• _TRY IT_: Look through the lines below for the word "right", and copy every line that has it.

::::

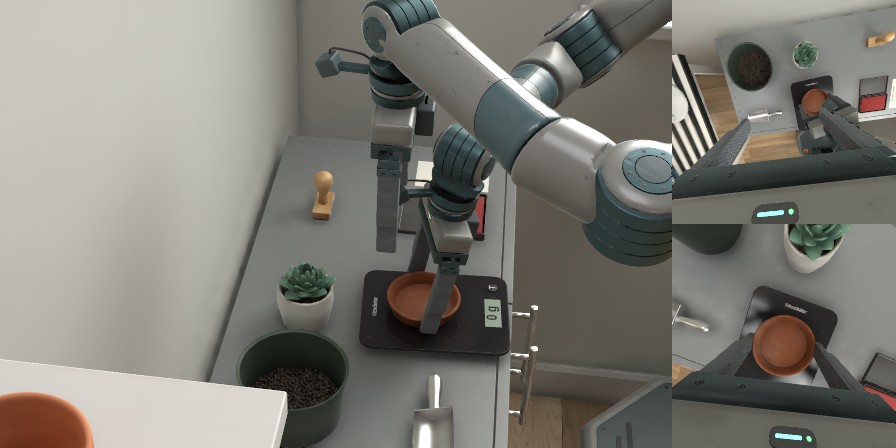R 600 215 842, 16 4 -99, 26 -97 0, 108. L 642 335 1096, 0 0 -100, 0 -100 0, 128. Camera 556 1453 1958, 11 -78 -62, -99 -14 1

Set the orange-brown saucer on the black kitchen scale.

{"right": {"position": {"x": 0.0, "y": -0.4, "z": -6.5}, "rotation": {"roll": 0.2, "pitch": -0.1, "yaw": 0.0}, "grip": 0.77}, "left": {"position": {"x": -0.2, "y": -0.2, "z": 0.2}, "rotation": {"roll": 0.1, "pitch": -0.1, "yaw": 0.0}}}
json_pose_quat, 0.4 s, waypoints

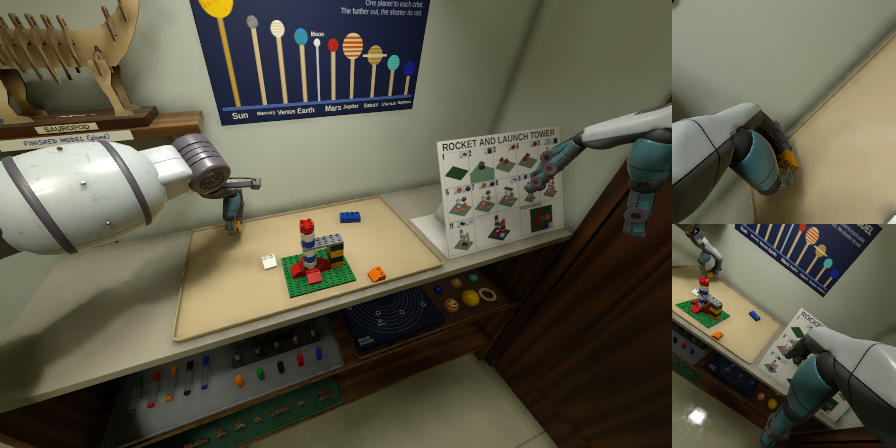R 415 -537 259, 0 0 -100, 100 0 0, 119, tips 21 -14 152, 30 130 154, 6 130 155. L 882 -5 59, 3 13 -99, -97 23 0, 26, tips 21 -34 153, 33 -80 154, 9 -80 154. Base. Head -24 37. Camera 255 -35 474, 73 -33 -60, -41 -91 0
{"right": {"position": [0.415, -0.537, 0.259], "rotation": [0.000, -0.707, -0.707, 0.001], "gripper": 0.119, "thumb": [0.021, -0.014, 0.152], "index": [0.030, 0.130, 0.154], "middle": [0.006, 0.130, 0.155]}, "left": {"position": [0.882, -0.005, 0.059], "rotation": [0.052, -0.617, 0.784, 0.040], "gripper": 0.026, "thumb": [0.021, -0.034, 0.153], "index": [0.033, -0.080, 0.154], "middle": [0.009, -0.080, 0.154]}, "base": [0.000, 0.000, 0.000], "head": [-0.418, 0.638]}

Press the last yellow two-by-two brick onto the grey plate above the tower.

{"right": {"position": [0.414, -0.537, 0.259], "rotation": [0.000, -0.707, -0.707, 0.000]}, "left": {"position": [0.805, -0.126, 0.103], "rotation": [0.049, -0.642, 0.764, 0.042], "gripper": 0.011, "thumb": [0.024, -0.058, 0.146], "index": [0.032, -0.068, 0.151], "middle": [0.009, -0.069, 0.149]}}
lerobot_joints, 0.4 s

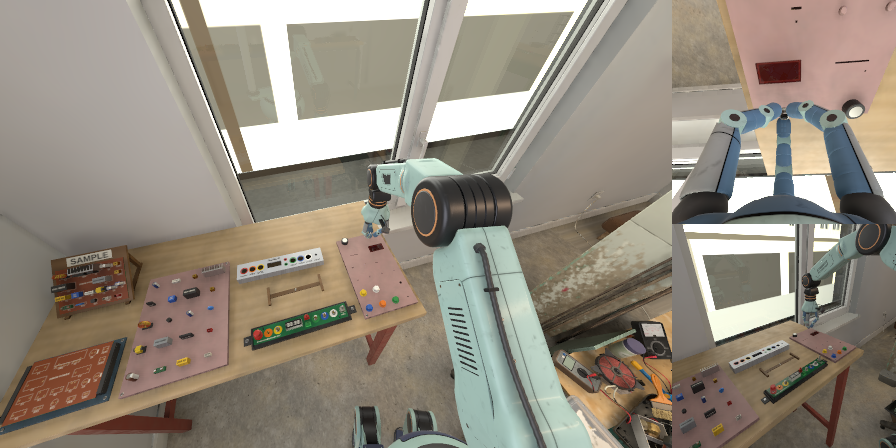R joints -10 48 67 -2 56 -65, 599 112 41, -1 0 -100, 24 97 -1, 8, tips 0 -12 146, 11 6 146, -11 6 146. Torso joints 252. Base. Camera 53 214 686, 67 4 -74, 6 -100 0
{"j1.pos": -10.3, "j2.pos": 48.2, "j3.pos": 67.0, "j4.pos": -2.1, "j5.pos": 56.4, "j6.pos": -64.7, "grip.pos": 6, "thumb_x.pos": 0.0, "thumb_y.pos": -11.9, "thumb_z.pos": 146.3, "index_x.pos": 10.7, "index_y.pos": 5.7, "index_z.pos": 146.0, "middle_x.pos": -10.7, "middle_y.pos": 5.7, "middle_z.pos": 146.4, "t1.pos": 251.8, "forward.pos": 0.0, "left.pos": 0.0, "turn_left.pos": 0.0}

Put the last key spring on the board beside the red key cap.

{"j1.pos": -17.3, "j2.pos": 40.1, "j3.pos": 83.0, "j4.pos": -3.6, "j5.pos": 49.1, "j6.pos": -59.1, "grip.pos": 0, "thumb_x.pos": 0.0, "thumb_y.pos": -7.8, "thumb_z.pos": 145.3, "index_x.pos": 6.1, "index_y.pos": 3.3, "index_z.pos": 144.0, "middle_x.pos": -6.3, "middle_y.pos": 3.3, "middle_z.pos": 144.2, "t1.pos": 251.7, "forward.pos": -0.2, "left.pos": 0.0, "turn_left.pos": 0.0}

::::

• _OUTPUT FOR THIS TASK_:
{"right": {"position": {"x": 0.0, "y": -0.4, "z": -6.5}, "rotation": {"roll": 0.2, "pitch": -0.1, "yaw": 0.0}, "grip": 0.77}, "left": {"position": {"x": -0.2, "y": -0.2, "z": 0.2}, "rotation": {"roll": 0.1, "pitch": -0.1, "yaw": 0.0}}}
{"right": {"position": [0.415, -0.537, 0.259], "rotation": [0.000, -0.707, -0.707, 0.001], "gripper": 0.119, "thumb": [0.021, -0.014, 0.152], "index": [0.030, 0.130, 0.154], "middle": [0.006, 0.130, 0.155]}, "left": {"position": [0.882, -0.005, 0.059], "rotation": [0.052, -0.617, 0.784, 0.040], "gripper": 0.026, "thumb": [0.021, -0.034, 0.153], "index": [0.033, -0.080, 0.154], "middle": [0.009, -0.080, 0.154]}, "base": [0.000, 0.000, 0.000], "head": [-0.418, 0.638]}
{"right": {"position": [0.414, -0.537, 0.259], "rotation": [0.000, -0.707, -0.707, 0.000]}, "left": {"position": [0.805, -0.126, 0.103], "rotation": [0.049, -0.642, 0.764, 0.042], "gripper": 0.011, "thumb": [0.024, -0.058, 0.146], "index": [0.032, -0.068, 0.151], "middle": [0.009, -0.069, 0.149]}}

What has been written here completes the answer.